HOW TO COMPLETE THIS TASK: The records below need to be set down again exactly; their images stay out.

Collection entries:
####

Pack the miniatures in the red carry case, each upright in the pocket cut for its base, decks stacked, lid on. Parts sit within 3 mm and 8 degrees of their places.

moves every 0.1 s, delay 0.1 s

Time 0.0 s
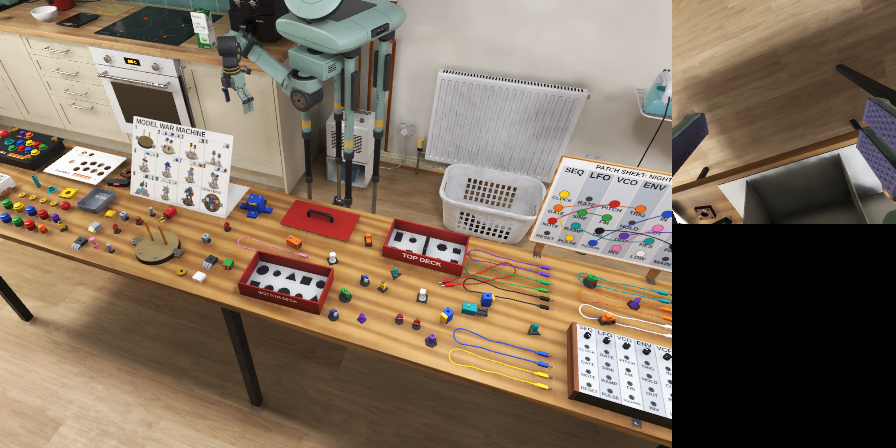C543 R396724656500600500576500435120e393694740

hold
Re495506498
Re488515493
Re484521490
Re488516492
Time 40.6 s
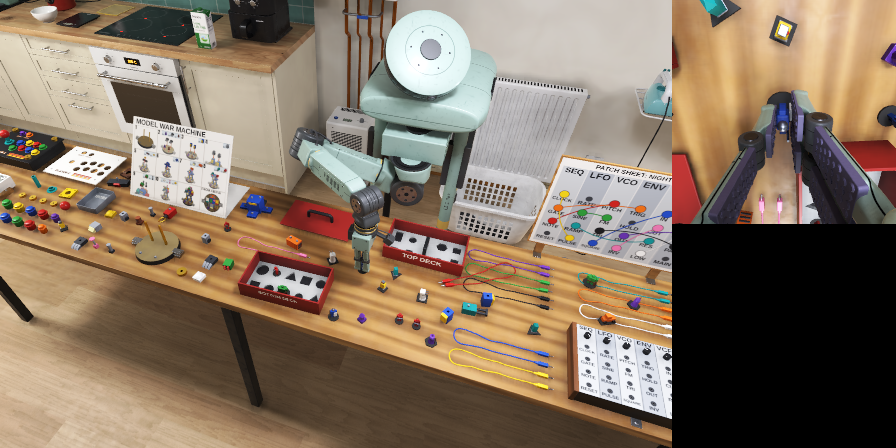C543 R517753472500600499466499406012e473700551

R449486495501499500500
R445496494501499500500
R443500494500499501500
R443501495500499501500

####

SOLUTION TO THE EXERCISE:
Pack the miniatures in the red carry case, each upright in the pocket cut for its base, decks stacked, lid on. Parts sit within 3 mm and 8 degrees of their places.

moves every 0.1 s, delay 0.1 s

Time 0.0 s
C543 R396724656500600500576500435120e393694740

hold
Re495506498
Re488515493
Re484521490
Re488516492
Time 40.6 s
C543 R517753472500600499466499406012e473700551

R449486495501499500500
R445496494501499500500
R443500494500499501500
R443501495500499501500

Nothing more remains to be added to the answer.